Mark Twain grew up in the 1840s in Hannibal, I know, just west of New Salem where Lincoln was keeping a store. How many miles? I use my pen on the chart to estimate the distance. About 25 nautical miles. There’s an odd fact—the young man destined to become America’s greatest political leader and the savior of the republic tended store just a few miles from where the boy destined to become America’s greatest writer was fishing in the great river and playing robbers with his chums.

The river doesn’t look as if it drains half a continent, but it does. I cross above Hannibal at a thousand feet, craning my neck. Not too crowded.

The airport lies northwest of town. I had planned to fly on to Kirksville, Missouri, and spend the night. When I see the fuel pump at the Hannibal airport, I change my mind. After a squint at the wind sock I announce my intentions on Unicom and make an approach to runway 17. The crosswind is about 90 degrees, right out of the east at eight knots. All that practice yesterday in West Virginia pays off now: I settle the
Queen
onto the runway and taxi in feeling like Lindbergh after landing in Paris.

The man in his fifties who pumps the gas can’t do enough for me. He calls the hotel, a Best Western known as the Clemens Hotel, and loans me his mechanic’s van for the night. The key is in it. It has gone at least 130,000 miles and I can look through the rust holes in the floorboard at the ground, but it carries me off for town.

After dinner in the Mark Twain Family Restaurant and Dinette right across the street from the Clemens Hotel, I took a walk as the evening shadows deepened. I didn’t have far to go. Right around the corner was the house where young Sam Clemens, the future Mark Twain, grew up. It’s a museum now.

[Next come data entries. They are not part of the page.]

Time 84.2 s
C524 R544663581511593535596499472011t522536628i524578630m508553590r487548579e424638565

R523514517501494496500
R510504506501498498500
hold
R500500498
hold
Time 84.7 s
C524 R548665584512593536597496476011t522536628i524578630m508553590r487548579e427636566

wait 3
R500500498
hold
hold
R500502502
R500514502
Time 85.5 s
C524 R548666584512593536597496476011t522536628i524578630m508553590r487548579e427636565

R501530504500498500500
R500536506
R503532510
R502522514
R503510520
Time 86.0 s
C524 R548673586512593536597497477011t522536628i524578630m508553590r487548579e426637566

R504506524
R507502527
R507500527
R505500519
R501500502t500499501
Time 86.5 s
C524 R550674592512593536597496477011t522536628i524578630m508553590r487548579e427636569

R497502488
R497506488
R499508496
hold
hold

Running along the sidewalk downhill to the corner of Main Street is a white board fence, “the fence that Tom Sawyer’s friends paid him to paint.” Across the street is the building where Sam’s father kept a law office. It’s right beside the Becky Thatcher House! Somehow fact and fiction are badly intertwined here.

Main Street parallels the river. Looking north, I could see a genuinely good, larger-than-life heroic bronze of two barefoot boys standing on a pedestal. Tom and Huck. After all, Mark Twain mythologized childhood.

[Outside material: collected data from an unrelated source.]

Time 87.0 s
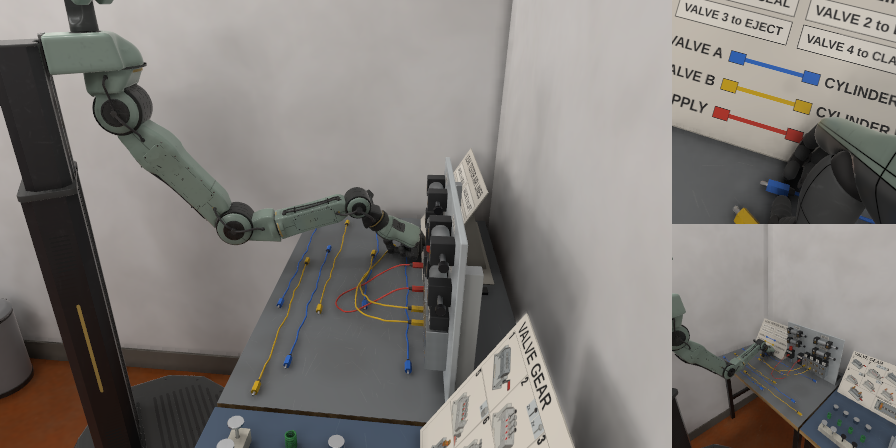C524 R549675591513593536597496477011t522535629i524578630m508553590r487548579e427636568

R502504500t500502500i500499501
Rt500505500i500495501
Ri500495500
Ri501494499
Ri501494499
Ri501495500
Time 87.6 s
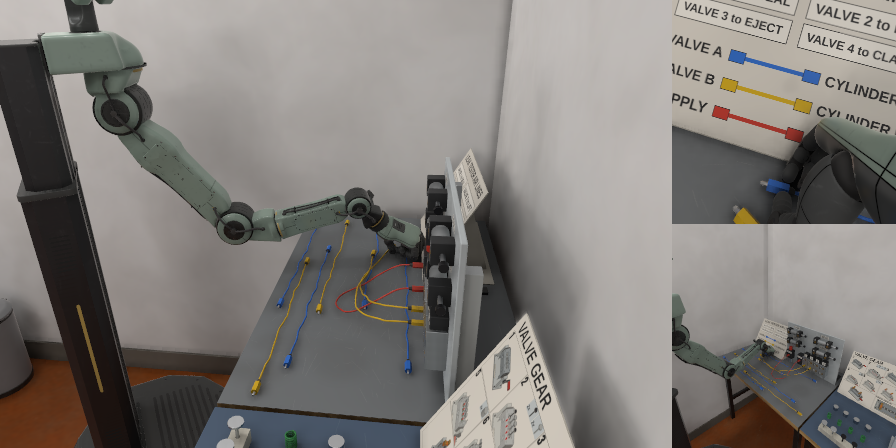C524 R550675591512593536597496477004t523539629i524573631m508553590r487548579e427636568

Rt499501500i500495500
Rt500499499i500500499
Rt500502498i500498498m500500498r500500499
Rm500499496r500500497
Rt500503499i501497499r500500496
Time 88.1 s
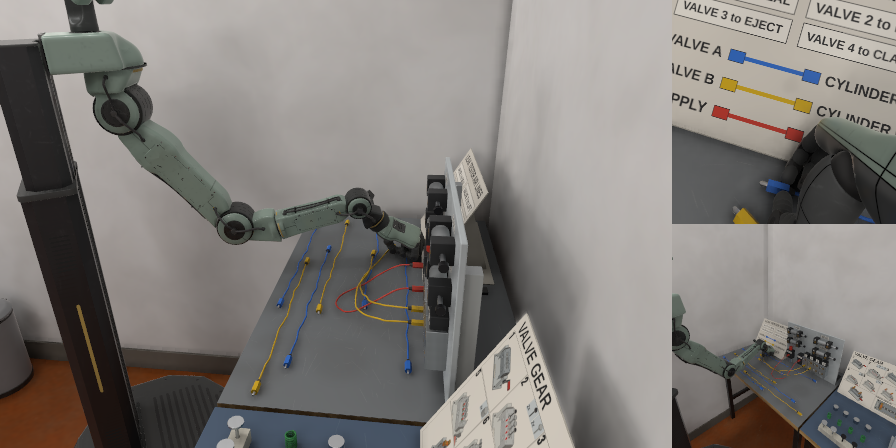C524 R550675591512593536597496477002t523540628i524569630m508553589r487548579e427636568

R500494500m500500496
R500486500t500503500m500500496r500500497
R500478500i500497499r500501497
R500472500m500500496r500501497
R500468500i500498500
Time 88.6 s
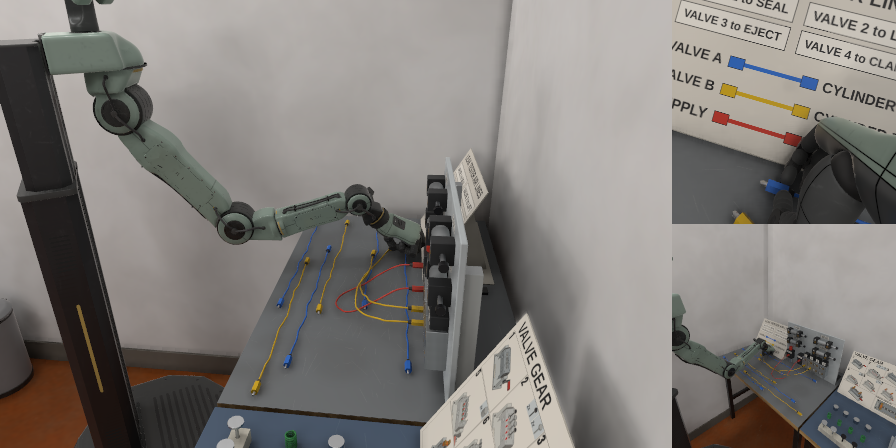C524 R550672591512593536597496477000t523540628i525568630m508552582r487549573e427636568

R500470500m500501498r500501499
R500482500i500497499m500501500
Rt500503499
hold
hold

But turning south, Main Street is lined with buildings from the 1830s and ’40s. These buildings house shops selling souvenirs of Twaintown—please! I’m not making this up.

The brochure the hotel handed out stated that two and a half miles south is Tom Sawyer Cave, a must-see attraction. And across the river is Tom Sawyer Island, where Huck and Jim hid for a day or two before setting off down the river on a raft. It’s obvious the National Park Service never laid eyes on this place.

If you don’t know much about Mark Twain or the books he wrote, and I suspect most tourists don’t, this interplay of fact and fantasy must be pretty confusing. I’ll bet ten bucks of real money that the majority of tourists leave here thinking that Tom Sawyer really painted that fence, that Becky Thatcher lived right across the street, and that Twain just scribbled down all the things that went on in his hometown when he was a kid.

I wandered on, looking at the old buildings in the dusk. A block or two south on Main Street I turned east for the river. After crossing a double set of railroad tracks, I found myself on the edge of a boat basin. I wanted to get beside the water. I chose a path through a little park that led out onto the levee.

I estimated the river here is about three-quarters of a mile wide. Off to the south a replica paddle-wheel steamer moved slowly against the current. Off to the north, my left, a set of grain elevators block Twaintown from the river. Beyond that a highway bridge spans the Mississippi.

Two boys sat on the side of the levee fishing. “What’re you fishing for?”

“Everything,” the eldest replied, and turned to look at me. “We’re using worms and corn.”

Corn?

I examined their rigs when the youngest reeled in to check his bait. He was using a weight and no bobber, so his bait, a worm, laid on the bottom.

I could see insects playing on the water’s surface and every now and then a fish would jump and make an audible smack. The fish were going after the bugs. These boys should have been fishing with flies. As if I knew. Boys have been fishing along this bank every summer evening for over a hundred and fifty years.